A: I follow the jihad.
Q: So . . . how many?
A: cough . . . It’s time for my prayers.
Q: After you answer questions, you can pray . . . do you understand?
A: Yes.
Q: You were found with Russian Semtex. How many Metros have you bombed?
A: Not my directive.
Q: What directives do you follow beside assassination?
A: Courier. I receive the call to transport arms and, Allah willing, I do it.
Q: You’re a Shi’a Muslim linked to a radical mosque in Tehran. Explain your mission here.
A: I follow Allah’s will. Praise be to Allah.
Q: How does assassinating a Kurdish Turkish Muslim follow Allah’s will?
A: We don’t always understand the mullah’s directives, but it is revealed.
Q: Revealed? The Shi’a Iranians want to destabilize Turkey. You’re a political pawn.
A: Allah’s will . . . pause . . . the mullah found me, trained me to carry out the jihad. I am proud to be chosen. I was proud to have been chosen, but I have failed.
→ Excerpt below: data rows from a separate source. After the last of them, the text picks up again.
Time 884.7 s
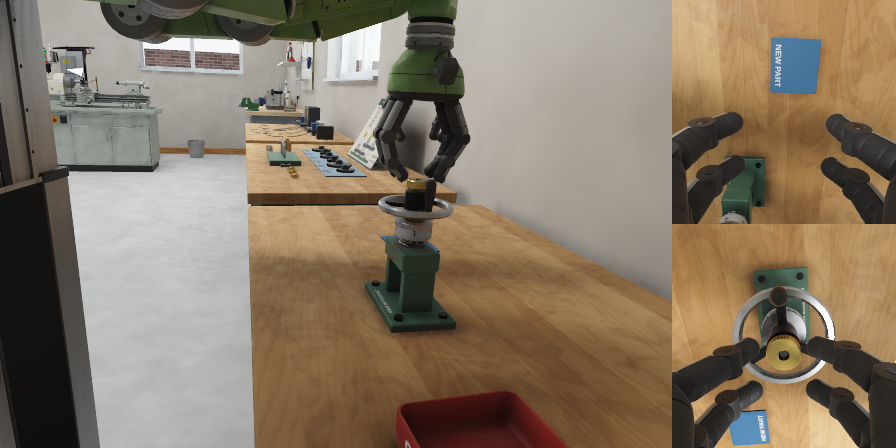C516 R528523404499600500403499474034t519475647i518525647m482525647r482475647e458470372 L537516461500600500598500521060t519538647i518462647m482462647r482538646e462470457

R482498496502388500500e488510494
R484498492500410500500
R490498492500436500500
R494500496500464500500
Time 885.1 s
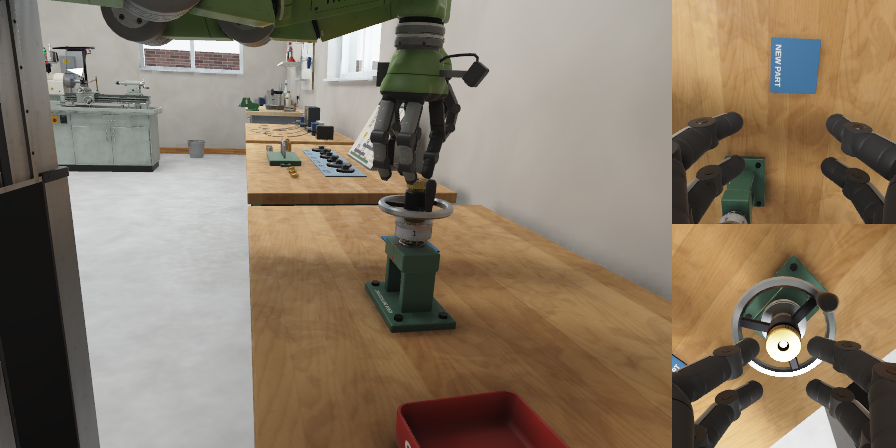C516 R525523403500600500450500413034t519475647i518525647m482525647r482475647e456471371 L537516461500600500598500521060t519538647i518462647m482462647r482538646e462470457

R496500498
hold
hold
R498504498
Q: Proud to have killed Yves Robert?
A: Who?
Q: The investigative reporter in the way of your jihad.
A: I don’t know this man.
Q: But you eliminated him. It will go easier on you if you admit it.
A: Jalenka Malat was my target. Others will take my place.
Q: Answer the question.
A: I want to pray.
Break, interview ended.
A trained undercover hit woman fluent in French, a sharpshooter, with a perfect cover as a nanny. It made sense to keep her concealed, to activate her for assassinations of specific targets. Not to murder Yves. Killing him could complicate her mission. Nor to blow up a train station. No sophisticated training was needed to leave a backpack with explosives in the crowded Metro.
Nadira hadn’t known Yves. What reason would she have to lie now?
The steamer hissed as the milk bubbled. She needed to learn everything Yves had been investigating. But Georges, the retiring night “attending” at AFP, refused to help her.
A slim chance existed that he’d reconsider. But there was no other way for her to discover the articles Yves had been working on.